“Bem-aventurados aqueles que têm fome e sede de justiça, porque serão saciados. Bem-aventurados aqueles que promovem a paz, porque serão chamados filhos de Deus. Bem-aventurados aqueles que são perseguidos por causa da justiça, porque deles é o Reino dos Céus.” (Mt 5, 6.9-10)

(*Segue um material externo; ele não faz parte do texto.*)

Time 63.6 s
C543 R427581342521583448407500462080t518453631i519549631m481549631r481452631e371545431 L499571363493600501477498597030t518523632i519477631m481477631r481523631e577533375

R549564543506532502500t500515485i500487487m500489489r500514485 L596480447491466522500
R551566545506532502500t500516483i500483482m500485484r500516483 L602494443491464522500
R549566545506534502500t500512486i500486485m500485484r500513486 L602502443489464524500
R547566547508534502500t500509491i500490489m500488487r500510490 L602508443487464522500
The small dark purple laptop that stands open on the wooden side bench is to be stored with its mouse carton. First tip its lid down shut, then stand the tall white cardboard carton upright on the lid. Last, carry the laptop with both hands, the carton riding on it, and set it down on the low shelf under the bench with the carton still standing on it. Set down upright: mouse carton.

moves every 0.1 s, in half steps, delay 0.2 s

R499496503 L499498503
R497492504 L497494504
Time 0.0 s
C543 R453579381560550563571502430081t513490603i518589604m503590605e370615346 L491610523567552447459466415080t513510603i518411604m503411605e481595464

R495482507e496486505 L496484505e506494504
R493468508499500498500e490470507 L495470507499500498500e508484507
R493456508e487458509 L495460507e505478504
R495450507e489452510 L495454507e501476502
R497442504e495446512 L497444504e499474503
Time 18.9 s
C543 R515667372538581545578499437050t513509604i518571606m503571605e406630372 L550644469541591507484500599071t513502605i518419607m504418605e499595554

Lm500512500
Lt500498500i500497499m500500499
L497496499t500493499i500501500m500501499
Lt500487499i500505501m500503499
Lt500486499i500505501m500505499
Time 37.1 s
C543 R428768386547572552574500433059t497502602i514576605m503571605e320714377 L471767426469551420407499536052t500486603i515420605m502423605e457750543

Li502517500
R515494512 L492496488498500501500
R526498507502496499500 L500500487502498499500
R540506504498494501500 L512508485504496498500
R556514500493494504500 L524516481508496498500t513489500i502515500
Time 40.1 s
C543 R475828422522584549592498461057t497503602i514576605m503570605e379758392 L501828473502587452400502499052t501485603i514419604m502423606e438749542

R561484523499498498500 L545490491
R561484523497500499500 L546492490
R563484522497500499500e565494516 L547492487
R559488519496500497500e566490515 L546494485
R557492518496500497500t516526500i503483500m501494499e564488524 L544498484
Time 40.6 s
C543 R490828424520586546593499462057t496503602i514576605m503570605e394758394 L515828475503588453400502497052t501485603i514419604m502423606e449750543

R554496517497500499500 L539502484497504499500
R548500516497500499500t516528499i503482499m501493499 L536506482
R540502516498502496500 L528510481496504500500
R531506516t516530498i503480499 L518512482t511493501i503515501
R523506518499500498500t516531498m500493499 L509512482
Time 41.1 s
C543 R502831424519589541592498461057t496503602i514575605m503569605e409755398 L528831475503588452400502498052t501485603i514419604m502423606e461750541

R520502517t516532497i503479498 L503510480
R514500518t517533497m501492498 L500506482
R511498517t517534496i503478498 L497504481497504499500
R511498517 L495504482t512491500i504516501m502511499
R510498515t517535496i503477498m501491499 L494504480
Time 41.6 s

Outubro. Neste mês nos dedicamos especialmente a refletir sobre a dimensão missionária, inerente a nosso batismo. Alguns dentre nós assumem radicalmente essa dimensão da fé, a ponto de deixar família, pátria e partir para outras realidades a fim de viver ali o envio feito pelo Ressuscitado para que fôssemos a todos os lugares anunciar o Evangelho, e o fazem com tal paixão que assumem em suas vidas a própria Paixão do Senhor. Foi assim com Ezequiel Ramin.

Ezequiel Ramin

Esse missionário comboniano vivia na Amazônia, em Cacoal, RO, quando conflitos entre posseiros e fazendeiros da região se agravaram a tal ponto que Ezequiel, convocado pelo próprio ministério sacerdotal, se tornou um mediador da paz entre os lados. Entretanto, uma emboscada apagou a chama de vida e justiça que brilhava no sacerdote italiano. Em 24 de julho de 1985, Ezequiel Ramin foi assassinado, unindo seu sangue ao de tantas e tantos que, sedentos de justiça, lutam pela dignidade de todos; pela vida e pela morte Ezequiel, testemunha de Cristo, anuncia um novo Reino, daqueles especialmente amados por Deus, porque buscam somente a vontade dEle.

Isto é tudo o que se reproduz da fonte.